Thermal management of electronic devices remains a challenging issue, especially the cooling of electronic components. Current methods mostly involve noisy, cumbersome and underperforming fans. It has recently been shown that phase change materials (PCMs) can perform better and offer more efficient damping of temperature variations in electronic components. Here, we present three novel contributions. First, we consider a triply-periodic minimal surface, called a gyroid, as a porous architectured structure containing the PCM. Such a topology mathematically maximizes the exchange surface between the copper structure and the PCM. Heat transfer and thus the performance of such a composite are therefore optimized. Second, we set up a complete 3D coupled fluid–structure model of the composite.
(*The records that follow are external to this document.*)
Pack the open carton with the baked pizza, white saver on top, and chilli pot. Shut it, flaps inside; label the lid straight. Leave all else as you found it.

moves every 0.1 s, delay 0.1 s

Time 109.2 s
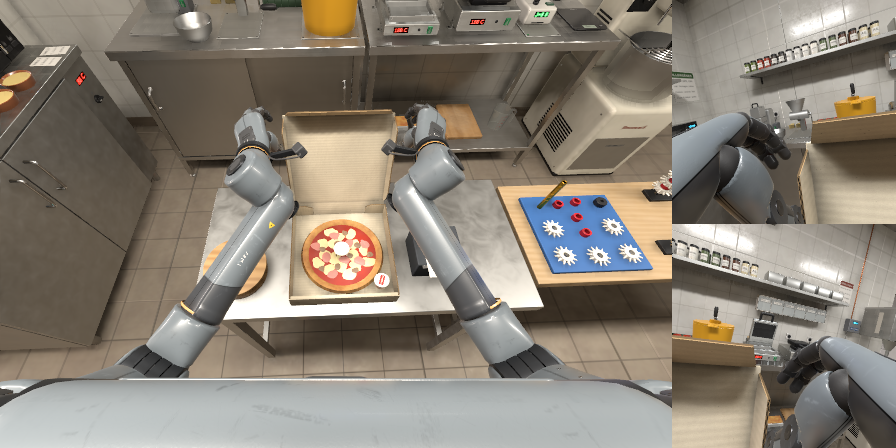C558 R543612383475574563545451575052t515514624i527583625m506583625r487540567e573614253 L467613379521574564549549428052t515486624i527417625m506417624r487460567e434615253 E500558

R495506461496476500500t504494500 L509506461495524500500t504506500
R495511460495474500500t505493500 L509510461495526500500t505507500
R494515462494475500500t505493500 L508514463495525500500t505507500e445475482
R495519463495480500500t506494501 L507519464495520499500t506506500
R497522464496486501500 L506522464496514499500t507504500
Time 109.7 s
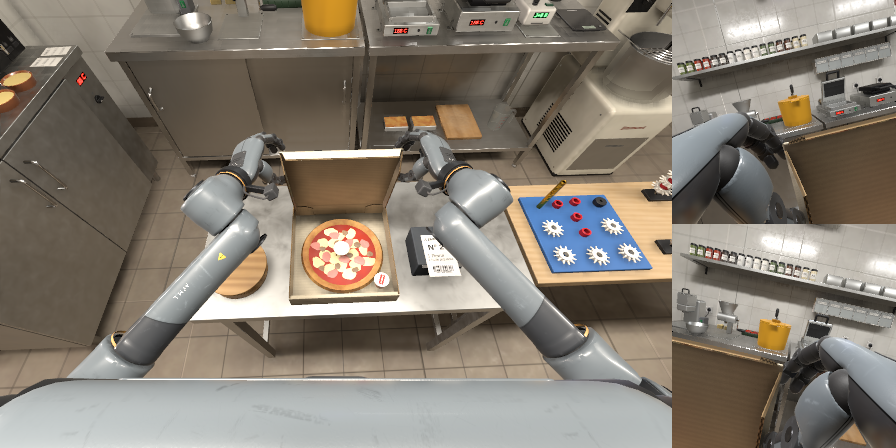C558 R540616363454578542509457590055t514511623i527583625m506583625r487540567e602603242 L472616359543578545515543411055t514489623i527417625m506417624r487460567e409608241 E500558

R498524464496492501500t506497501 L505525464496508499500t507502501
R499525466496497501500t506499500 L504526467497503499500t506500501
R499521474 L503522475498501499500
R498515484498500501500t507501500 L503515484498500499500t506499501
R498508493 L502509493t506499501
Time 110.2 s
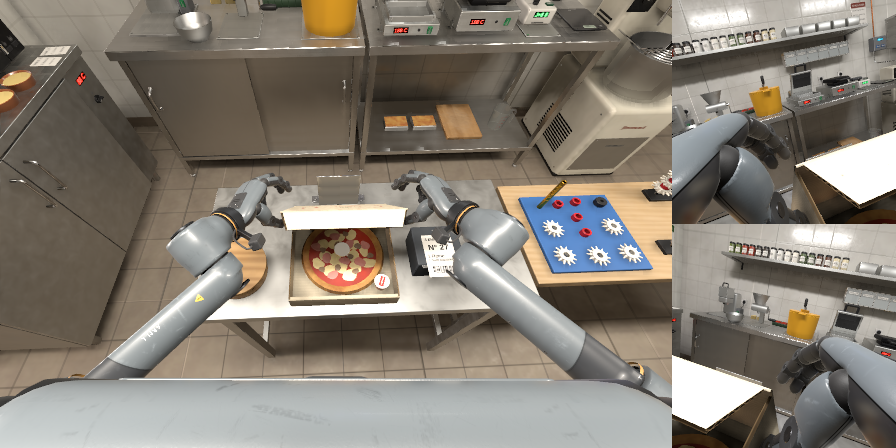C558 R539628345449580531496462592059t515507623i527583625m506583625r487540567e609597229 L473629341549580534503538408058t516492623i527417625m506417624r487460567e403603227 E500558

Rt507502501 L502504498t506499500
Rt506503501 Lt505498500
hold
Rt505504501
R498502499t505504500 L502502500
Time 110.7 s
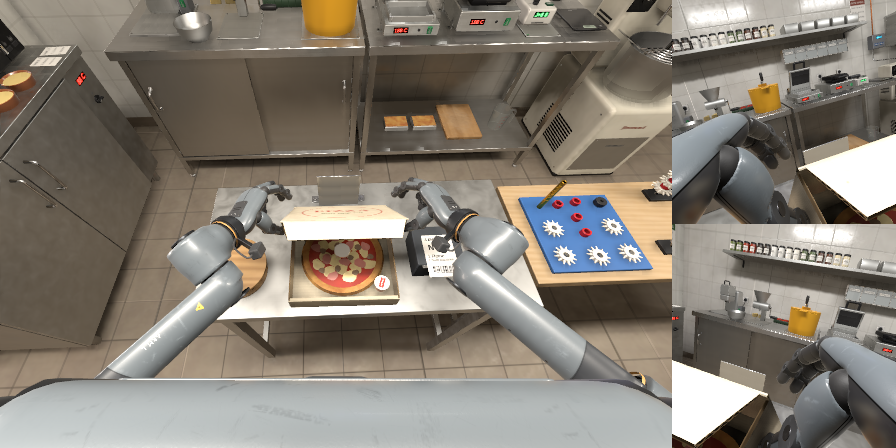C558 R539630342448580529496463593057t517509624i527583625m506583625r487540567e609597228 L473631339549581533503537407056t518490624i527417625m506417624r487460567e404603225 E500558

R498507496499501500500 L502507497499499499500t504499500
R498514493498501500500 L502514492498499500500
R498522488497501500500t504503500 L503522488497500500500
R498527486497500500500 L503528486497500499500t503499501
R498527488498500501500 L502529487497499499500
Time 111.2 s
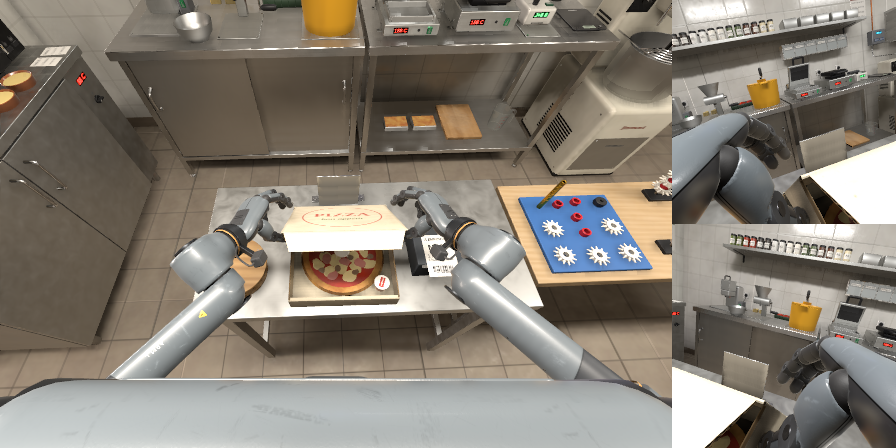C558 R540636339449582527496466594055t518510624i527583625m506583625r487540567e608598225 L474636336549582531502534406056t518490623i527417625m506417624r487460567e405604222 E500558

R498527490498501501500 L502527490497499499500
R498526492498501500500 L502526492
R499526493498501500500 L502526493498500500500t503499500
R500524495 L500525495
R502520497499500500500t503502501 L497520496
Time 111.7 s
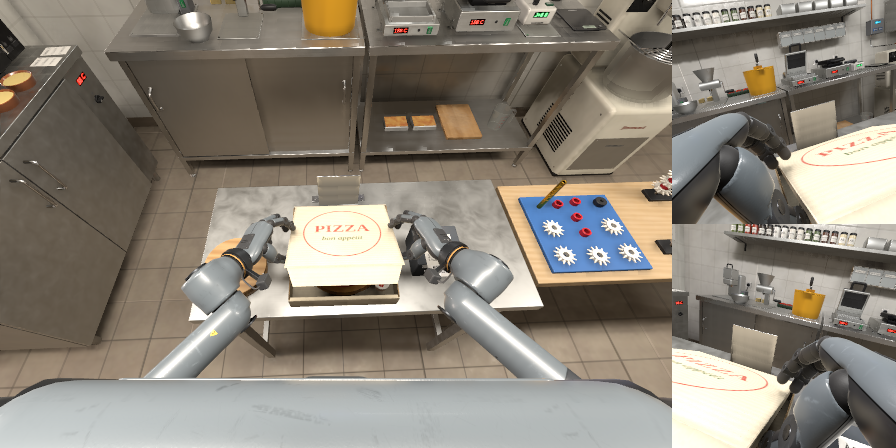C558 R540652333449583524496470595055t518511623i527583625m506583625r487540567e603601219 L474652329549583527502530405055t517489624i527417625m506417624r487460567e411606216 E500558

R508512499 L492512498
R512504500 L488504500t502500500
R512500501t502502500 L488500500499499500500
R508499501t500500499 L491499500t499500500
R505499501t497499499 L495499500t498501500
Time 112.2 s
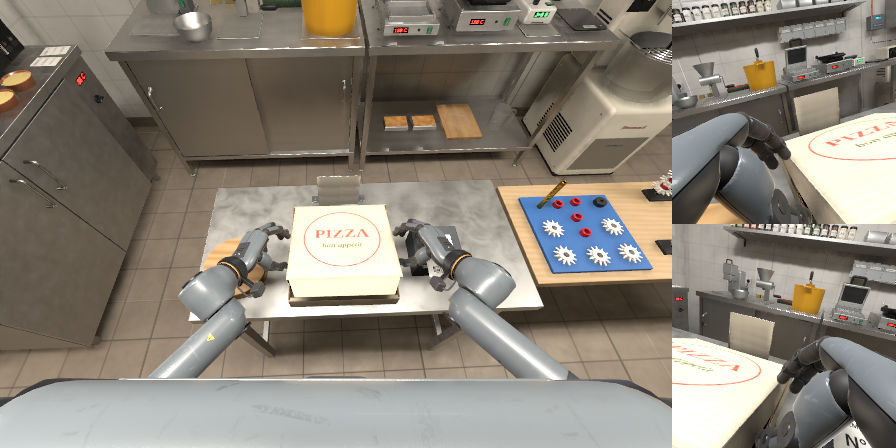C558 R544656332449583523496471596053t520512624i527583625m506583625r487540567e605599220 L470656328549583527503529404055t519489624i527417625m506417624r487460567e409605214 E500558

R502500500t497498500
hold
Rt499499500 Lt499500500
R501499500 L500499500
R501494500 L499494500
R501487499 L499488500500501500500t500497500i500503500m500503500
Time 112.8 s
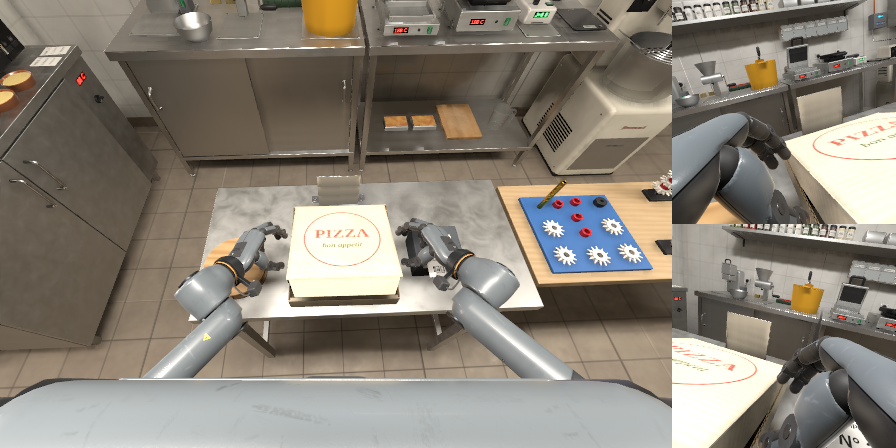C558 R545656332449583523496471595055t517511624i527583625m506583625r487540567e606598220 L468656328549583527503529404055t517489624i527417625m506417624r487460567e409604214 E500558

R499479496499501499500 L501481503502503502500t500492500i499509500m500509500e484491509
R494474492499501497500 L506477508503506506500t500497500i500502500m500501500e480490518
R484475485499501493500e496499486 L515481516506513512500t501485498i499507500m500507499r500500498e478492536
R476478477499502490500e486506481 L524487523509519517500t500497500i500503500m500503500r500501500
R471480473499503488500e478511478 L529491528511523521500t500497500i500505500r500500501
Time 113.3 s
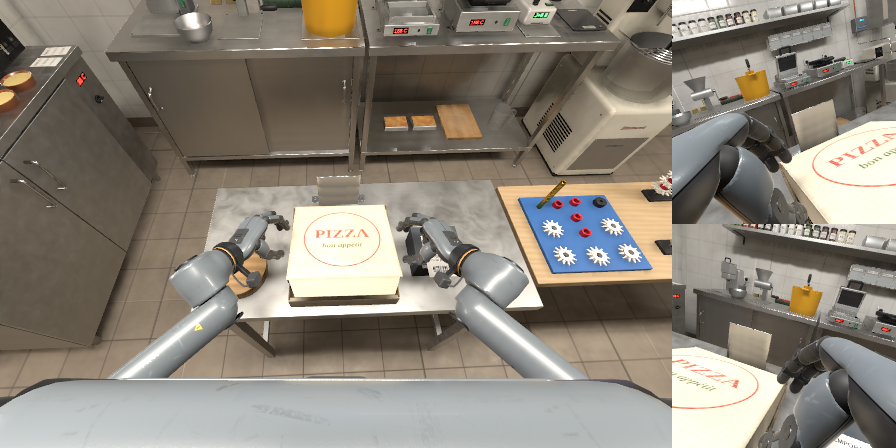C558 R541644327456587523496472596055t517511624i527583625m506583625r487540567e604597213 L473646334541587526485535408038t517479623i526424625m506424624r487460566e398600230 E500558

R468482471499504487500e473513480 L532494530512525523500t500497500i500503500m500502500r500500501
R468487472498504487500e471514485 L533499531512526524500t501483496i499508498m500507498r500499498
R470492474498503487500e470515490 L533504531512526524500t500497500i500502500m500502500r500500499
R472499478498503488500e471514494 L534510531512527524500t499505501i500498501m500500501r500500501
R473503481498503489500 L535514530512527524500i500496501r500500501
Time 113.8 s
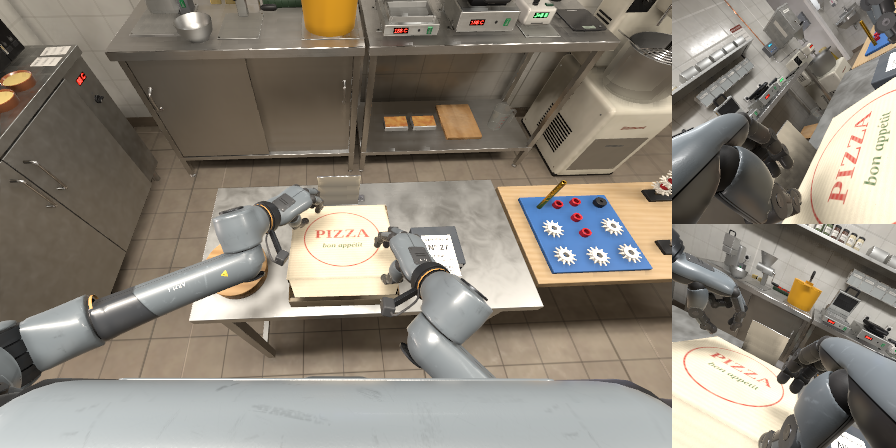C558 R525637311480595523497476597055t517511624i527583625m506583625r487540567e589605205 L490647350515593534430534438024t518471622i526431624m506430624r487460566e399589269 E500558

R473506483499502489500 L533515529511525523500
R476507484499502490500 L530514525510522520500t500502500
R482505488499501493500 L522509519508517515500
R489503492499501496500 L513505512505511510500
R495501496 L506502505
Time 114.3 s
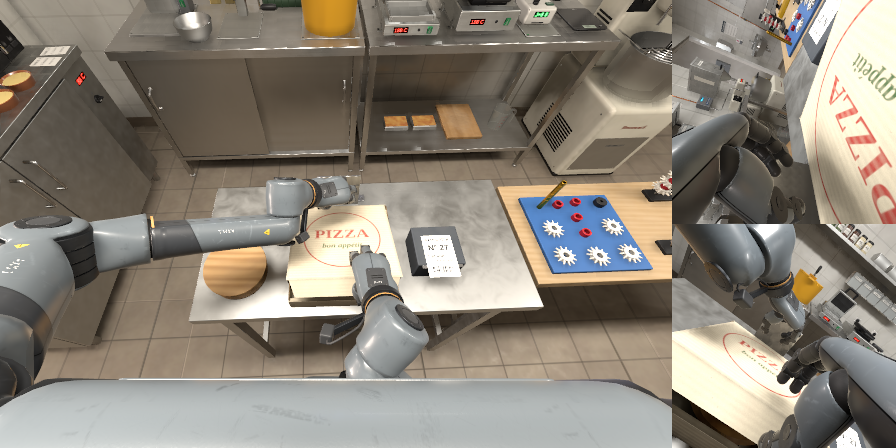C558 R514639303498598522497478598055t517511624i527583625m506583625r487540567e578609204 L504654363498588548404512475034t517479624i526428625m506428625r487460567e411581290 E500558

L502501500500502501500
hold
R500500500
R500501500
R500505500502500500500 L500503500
This model simulates the heat transfer (conduction and convection) inside both the PCM and the porous structure, as well as the mechanical stresses induced on the container by thermal expansion of the PCM. The 3D coupled theoretical model is based on open-source software codes, OpenFOAM, CalculiX and preCICE. With this novel model, deformation of the structure and mechanical stresses are now predictable. It is therefore possible to anticipate whether a configuration will be prone to leakage due to mechanical failure. Thermal contact resistance is also computed, giving information on heat transfer quality at the interface between the composite and the electronic component. Third, the application of this model to the innovative composite shows that reducing the initial filling level of PCM is a better solution than strengthening the container to maximize thermal management.